Recent changes to the newly renamed International Code of Nomenclature for Algae, Fungi and Plants (Hawksworth 2011), especially those Articles relating to registration of names and the abolition of the dual nomenclature system for Fungi, mark a further step away from the inflexible application of the rules of date priority towards a consensus approach for choosing between competing names. In response to these historic changes, the International Subcommission on Colletotrichum Taxonomy has been set up within the framework of the International Commission on the Taxonomy of Fungi (http://www.fungaltaxonomy.org/). Its remit will be to promote nomenclatural stability for the genus, develop consensus phylogenies, and develop a list of protected names for key taxa that cannot be overturned by the rediscovery of obscure earlier names within the historical literature. An important part of this work is to ensure that all currently accepted species of Colletotrichum are adequately typified, with epitypes or neotypes linked to cultures where original type material is lost or inadequate for modern phylogenetic placement, or where no authentic original cultures have been preserved.

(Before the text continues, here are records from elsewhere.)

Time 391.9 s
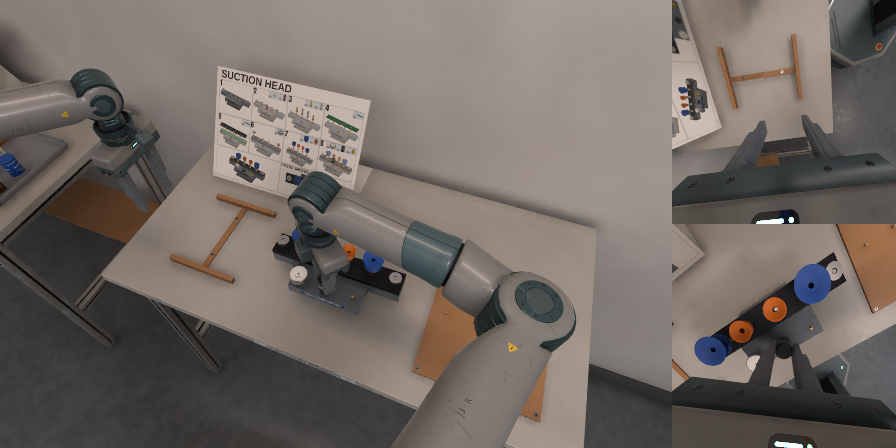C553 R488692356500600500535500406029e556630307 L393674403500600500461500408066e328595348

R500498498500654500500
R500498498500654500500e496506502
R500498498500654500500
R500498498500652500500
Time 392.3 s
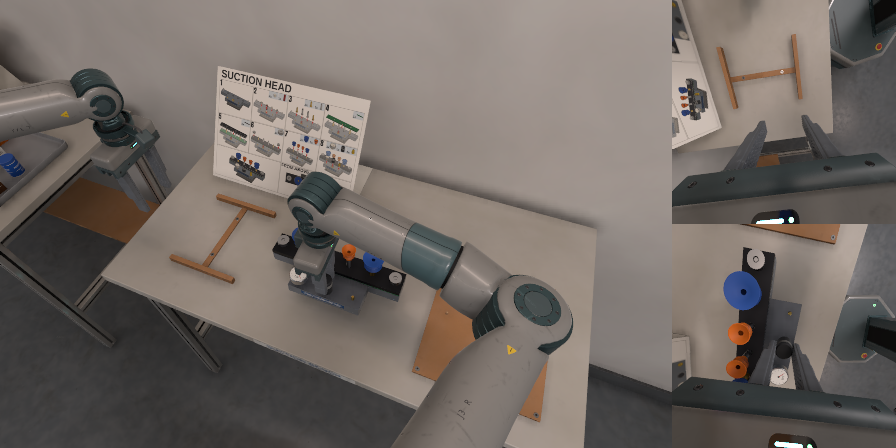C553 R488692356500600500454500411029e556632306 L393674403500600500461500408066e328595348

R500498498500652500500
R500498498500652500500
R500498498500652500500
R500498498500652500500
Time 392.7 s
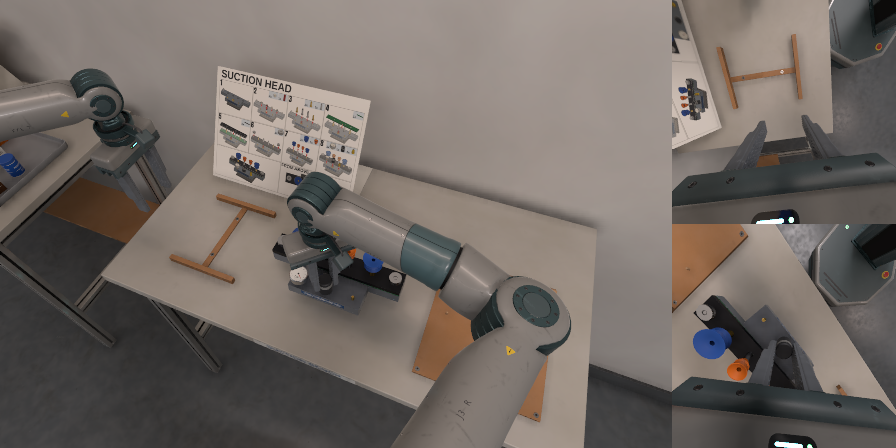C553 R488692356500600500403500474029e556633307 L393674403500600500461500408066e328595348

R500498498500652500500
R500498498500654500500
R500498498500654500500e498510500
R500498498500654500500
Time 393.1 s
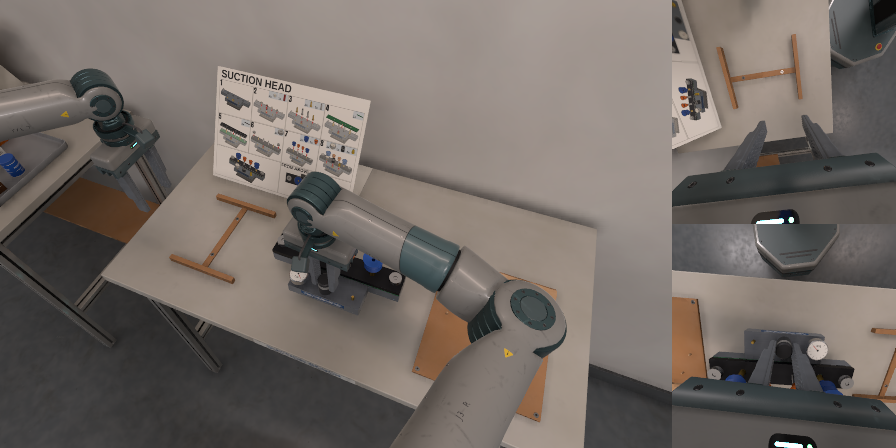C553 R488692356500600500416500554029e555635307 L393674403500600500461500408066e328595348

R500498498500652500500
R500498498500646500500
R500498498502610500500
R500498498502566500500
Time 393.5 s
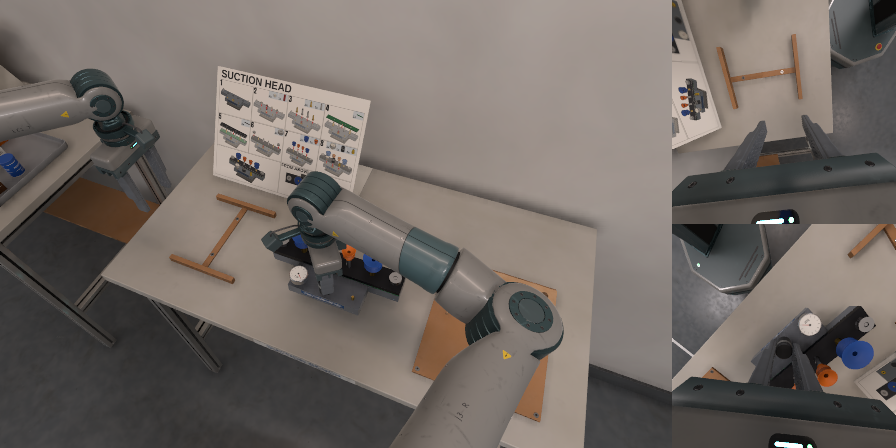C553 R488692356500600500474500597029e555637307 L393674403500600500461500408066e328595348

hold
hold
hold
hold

In the context of moving to a single name system for these fungi, probably few would argue for the retention of Glomerella (the later, sexual genus name with priority until the Melbourne nomenclatural congress in 2011) over Colletotrichum (the earlier, asexual name), but it will be the responsibility of the Subcommission to weigh the arguments for each and to recommend one or the other. Technically, we are aware that our publication prejudges this issue, but the transfer of such a large number of the names of multiple well-known economically important species currently accepted as Colletotrichum to Glomerella would cause chaos amongst the user community. The issues of synonymy between anamorph and teleomorph at the species level are complex (as exemplified by our knowledge of the identities of Glomerella acutata (Damm et al. 2012a) and Ga. cingulata (Weir et al. 2012), and it will in most cases be more practical to assign protected status to the asexual species names rather than go through the formal nomenclatural conservation procedures.

A further important activity for the Colletotrichum community is to establish a robust phylogeny-based online identification system with barcode reference sequences from ex-type or other verified material that can be queried using Blast tools, as a rigorous alternative to the uncurated data set accessible in GenBank. A preliminary system has already been set up by the CBS-KNAW Fungal Biodiversity Centre based on the multilocus sequence data listed in Table 3 (http://www.cbs.knaw.nl/colletotrichum). In addition to sequences, it will also include morphological and cultural characters and pictures of each species facilitating comprehensive polyphasic identification. Methods used to collect the data are explained, and cultures are listed along with ecological data available. This database will be updated as new taxa are discovered and typifications completed by members of the Subcommission on Colletotrichum.

Acknowledgments

JoAnne Crouch is thanked for her detailed review of the draft manuscript, especially in the sections devoted to genetics and speciation. Barbara Ritchie and Jim Waller are also thanked for providing images of disease symptoms.